I think the unexpected behavior could be due to this issue.

Thanks for details. We are not running pod for a lock store. So it means if we want to run multiple rasa servers and in order to get expected behavior then we will need to also have RedisLockStore i.e redis server running as another container and follow the details as mentioned in the Lock Store document? Do we have to use redis database–> db (default: 1 ): Can I just use in memory for redis and keep db value as “0”? Also what is significance of key_prefix? What value should I put for -->key_prefix:? Can it be any alphanumeric?

Hi Erohmensing, Thanks for details. Below is the feedback after trying the suggested steps. I need further input as I am not getting intended results when scaling rasa server to multiple instances on same Kubernetes cluster:-

Detail of the product:-Rasa Open Source with version: 2.0.2 As per the guidance RedisLockStore Lock Store, I have enabled redis Lock store. Below are the details of endpoints.yaml:- lock_store: ** type: “redis”** ** url: name-of-service** ** port: 6379** ** db: 1** Below log data shows that both the servers are connected to Inmemorytracker and Redis lock store:- 2021-03-31 00:43:52,607 [DEBUG] Connected to InMemoryTrackerStore. 2021-03-31 00:43:52,608 [DEBUG] Connected to lock store ‘RedisLockStore’.

Use case: Running two rasa servers and two action servers still does not work. Below are the logs when I don’t get intended result with action_submit:- 2021-03-31 00:47:14,420 [DEBUG] Action ‘action_submit’ ended with events ‘[BotUttered(‘Returning to the main menu.’, {“elements”: null, “quick_replies”: null, “buttons”: null, “attachment”: null, “image”: null, “custom”: null}, {}, 1617151634.4202178), BotUttered(‘Is there anything else I can help you with? You can type “change role” if you want to look for resources related to other roles, or type “change vertical” if you want to look for resources related to a particular vertical. You can also type anything that you want me to help with, including getting any resources you are looking for, leaving a feedback, or providing a testimonial.’, {“elements”: null, “quick_replies”: null, “buttons”: null, “attachment”: null, “image”: null, “custom”: null}, {“template_name”: “utter_more_question”, “response”: “utter_more_question”}, xxxxxx), <rasa.shared.core.events.SlotSet object at xxxxxxxxxx>]’.

But when I reduce the number of rasa server to one instance I get correct result which has below data taken from debug log:-

2021-03-31 01:31:11,835 [DEBUG] There is a rule for the next action ‘action_submit’. 2021-03-31 01:31:11,835 [DEBUG] Predicted next action using policy_2_RulePolicy 2021-03-31 01:31:11,836 [DEBUG] Predicted next action ‘action_submit’ with confidence 1.00. 021-03-31 01:31:11,836 [DEBUG] Calling action endpoint to run action ‘action_submit’. 2021-03-31 01:31:15,963 [DEBUG] Action ‘action_submit’ ended with events '[BotUttered(‘Thanks for your feedback.

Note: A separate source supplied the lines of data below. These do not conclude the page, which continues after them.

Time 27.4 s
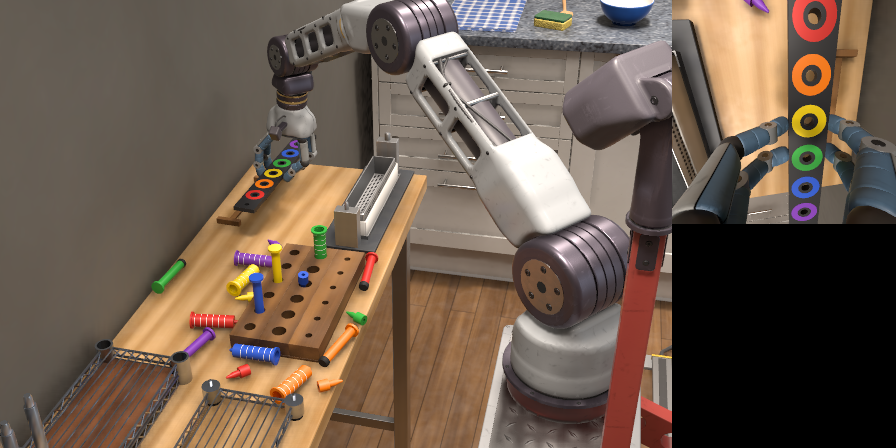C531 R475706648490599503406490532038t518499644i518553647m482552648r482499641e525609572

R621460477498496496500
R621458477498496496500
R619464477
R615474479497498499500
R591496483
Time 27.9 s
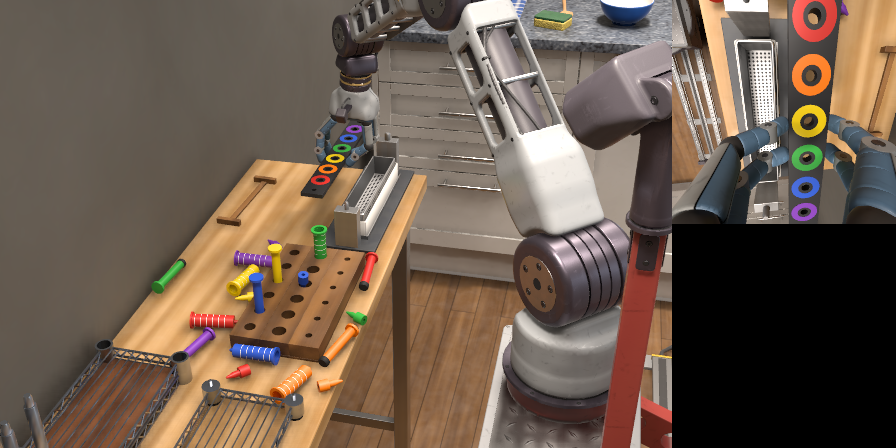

The COE website engineers have been notified of the feedback on Slack. A Jira ticket has also been created at https://jira.com/browse/ Please go to the Jira ticket to review it and provide more details if needed.’, {“elements”: null, “quick_replies”: null, “buttons”: null, “attachment”: null, “image”: null, “custom”: null}, {}, xxxxxxxx), BotUttered(‘Is there anything else I can help you with? rasa.shared.core.events.SlotSet object at xxxxxxxx>]’.

Please advise? Thanks Rahul Srivastava

Ah, yeah, I would expect this also to happen if you’re using the InMemoryTrackerStore as each of the servers then are storing their own data inside the server containers themselves, and not sharing data. That means if one server gets the first message, and one gets the second, it will consider the second message as if it were the first message it received. I’d recommend having a separate database container for your tracker store (you can similarly define the connection parameters in the endpoins.yml of each server)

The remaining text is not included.